Aucune de ces résolutions n’est stupide. Le problème est qu’elles sont toutes prises par une lectrice de janvier, c’est-à-dire une lectrice reposée, souvent en congés, entourée de livres neufs reçus à Noël, avec plusieurs soirées libres devant elle. Et elles devront être tenues par une lectrice de février, qui rentre à vingt heures, qui n’a pas lu depuis dix jours et qui a six livres de retard sur son propre carnet.

Pourquoi ça s’écroule aussi vite

L’objectif chiffré déforme la lecture, silencieusement et très vite. Quand le compteur devient l’enjeu, on choisit des livres courts. On repousse le pavé de six cents pages qui ferait pourtant l’année. On finit un roman médiocre pour ne pas perdre le point. On lit en diagonale les vingt dernières pages en se disant que ça compte quand même. Au bout de deux mois, on ne lit plus, on compte, et compter n’a jamais procuré le moindre plaisir.

Le carnet, lui, s’effondre pour une raison inverse : on le veut trop beau. Si chaque livre exige une chronique construite, avec un avis argumenté et trois citations, alors noter devient un devoir. On repousse d’un livre, puis de deux, puis on ne sait plus quoi écrire sur celui d’il y a six semaines dont on ne se rappelle que la couverture. La culpabilité s’installe, et la culpabilité n’a jamais fait lire personne.

C’est exactement contre ça que Daniel Pennac écrivait en 1992 dans Comme un roman. Sa liste des droits du lecteur, droit de ne pas lire, droit de sauter des pages, droit de ne pas finir, droit de relire, n’est rien d’autre qu’une machine à désamorcer la mauvaise conscience. Il n’y associe qu’un seul devoir, d’ailleurs, et il ne concerne même pas nos lectures : ne jamais se moquer de ceux qui ne lisent pas.

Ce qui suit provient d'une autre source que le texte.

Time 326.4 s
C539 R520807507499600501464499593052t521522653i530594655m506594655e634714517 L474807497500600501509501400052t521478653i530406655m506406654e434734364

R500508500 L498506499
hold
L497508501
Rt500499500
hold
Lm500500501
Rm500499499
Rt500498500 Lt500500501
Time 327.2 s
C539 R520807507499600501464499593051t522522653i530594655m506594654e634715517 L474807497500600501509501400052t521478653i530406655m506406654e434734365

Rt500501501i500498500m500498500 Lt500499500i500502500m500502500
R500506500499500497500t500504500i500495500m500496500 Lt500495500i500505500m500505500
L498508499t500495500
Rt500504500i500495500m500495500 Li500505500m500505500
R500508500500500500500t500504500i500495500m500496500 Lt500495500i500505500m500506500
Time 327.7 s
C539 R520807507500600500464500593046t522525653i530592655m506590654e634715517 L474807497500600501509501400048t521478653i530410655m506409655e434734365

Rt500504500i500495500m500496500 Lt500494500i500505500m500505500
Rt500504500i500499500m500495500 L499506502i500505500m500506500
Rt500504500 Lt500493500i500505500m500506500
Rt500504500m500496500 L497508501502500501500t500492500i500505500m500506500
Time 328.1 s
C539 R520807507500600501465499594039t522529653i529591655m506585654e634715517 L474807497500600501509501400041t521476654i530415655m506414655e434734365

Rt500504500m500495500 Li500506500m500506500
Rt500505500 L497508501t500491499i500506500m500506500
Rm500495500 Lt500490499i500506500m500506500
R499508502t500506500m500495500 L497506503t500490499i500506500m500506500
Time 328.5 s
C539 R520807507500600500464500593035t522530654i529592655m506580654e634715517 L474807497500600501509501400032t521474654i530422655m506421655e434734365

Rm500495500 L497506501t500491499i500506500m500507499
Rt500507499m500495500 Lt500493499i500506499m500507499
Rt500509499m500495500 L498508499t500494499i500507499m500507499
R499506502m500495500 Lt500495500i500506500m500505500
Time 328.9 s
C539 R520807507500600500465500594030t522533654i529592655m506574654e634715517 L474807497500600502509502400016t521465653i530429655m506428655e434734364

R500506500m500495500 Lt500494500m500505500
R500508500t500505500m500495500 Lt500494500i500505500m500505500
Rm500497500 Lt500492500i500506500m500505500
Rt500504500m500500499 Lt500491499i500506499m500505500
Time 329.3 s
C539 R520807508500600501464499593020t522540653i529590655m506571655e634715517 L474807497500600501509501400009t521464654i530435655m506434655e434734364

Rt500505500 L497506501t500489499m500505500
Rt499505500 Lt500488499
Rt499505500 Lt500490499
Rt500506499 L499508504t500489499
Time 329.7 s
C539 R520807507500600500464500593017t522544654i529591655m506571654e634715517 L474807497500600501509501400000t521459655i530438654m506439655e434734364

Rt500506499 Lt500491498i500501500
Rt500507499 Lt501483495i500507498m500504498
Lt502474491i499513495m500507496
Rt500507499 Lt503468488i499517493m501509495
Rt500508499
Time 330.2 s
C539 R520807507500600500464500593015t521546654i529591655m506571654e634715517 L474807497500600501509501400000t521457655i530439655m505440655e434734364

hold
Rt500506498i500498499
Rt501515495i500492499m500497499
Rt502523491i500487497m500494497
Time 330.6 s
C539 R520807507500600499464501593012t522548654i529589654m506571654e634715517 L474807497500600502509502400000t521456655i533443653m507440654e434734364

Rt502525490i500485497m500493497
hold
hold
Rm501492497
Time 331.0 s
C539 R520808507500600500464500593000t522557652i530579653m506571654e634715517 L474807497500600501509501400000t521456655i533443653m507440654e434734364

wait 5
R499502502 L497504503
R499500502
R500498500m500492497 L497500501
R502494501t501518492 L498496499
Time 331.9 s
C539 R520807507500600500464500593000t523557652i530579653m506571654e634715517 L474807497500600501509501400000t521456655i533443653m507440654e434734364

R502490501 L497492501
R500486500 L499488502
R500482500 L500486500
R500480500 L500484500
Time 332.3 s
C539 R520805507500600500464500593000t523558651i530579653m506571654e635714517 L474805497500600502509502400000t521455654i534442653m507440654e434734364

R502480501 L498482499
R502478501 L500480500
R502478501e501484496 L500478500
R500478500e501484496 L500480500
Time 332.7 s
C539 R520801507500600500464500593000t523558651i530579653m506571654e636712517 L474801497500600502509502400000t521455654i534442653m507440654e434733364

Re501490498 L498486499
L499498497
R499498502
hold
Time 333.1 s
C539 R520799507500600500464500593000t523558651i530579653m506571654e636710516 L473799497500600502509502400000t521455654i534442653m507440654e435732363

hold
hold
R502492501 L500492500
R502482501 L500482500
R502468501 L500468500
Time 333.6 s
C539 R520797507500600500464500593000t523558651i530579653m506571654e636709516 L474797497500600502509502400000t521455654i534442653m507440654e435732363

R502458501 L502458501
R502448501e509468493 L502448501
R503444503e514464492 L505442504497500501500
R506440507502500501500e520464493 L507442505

Les résolutions qui survivent au printemps

Le carnet minimaliste change tout. La date, le titre, l’auteur, une phrase, et une humeur en trois mots. Trente secondes, refermé. Ça paraît pauvre, mais au bout d’un an on obtient une carte étonnamment précise de son année, et surtout on obtient un carnet rempli, ce qui n’arrive jamais avec la version ambitieuse. J’ajoute parfois le numéro d’une page qui m’a arrêtée, ça suffit à faire remonter tout un livre plus tard.

Remplacez ensuite l’objectif chiffré par un objectif de forme. Un classique par trimestre, par exemple. Ou un livre traduit d’une langue que je ne lis jamais. Ou relire un roman aimé à quinze ans pour voir ce qu’il en reste. Ces objectifs ne se ratent pas d’une semaine sur l’autre, ils ne créent pas de retard, et ils poussent quand même vers des livres qu’on n’aurait pas ouverts.

La règle du un pour un mérite d’être tentée, même si elle ne survit pas au premier passage en librairie : un livre acheté contre un livre lu dans la pile. Je ne l’ai jamais respectée plus de six semaines. Mais elle rend visible ce qu’on fait, et c’est déjà énorme. Quant au challenge collectif, il fonctionne pour une seule raison, et elle est peu glorieuse : il y a des témoins. Tant qu’il reste un jeu, ça pousse. Le jour où il devient une compétition, il fait exactement les dégâts de l’objectif chiffré.

Ma résolution préférée, celle que je garde d’année en année, personne ne l’écrit jamais le 2 janvier : relire. Un livre déjà lu, choisi sans raison. Pas de nouveauté à défendre, pas de chronique à écrire, rien à prouver à personne. C’est la seule promesse que je tiens tous les ans, et si vous cherchez des idées pour les autres, il y a toujours de quoi remplir un premier trimestre dans les chroniques. Bonne année de lecture, et rendez-vous en février pour les excuses.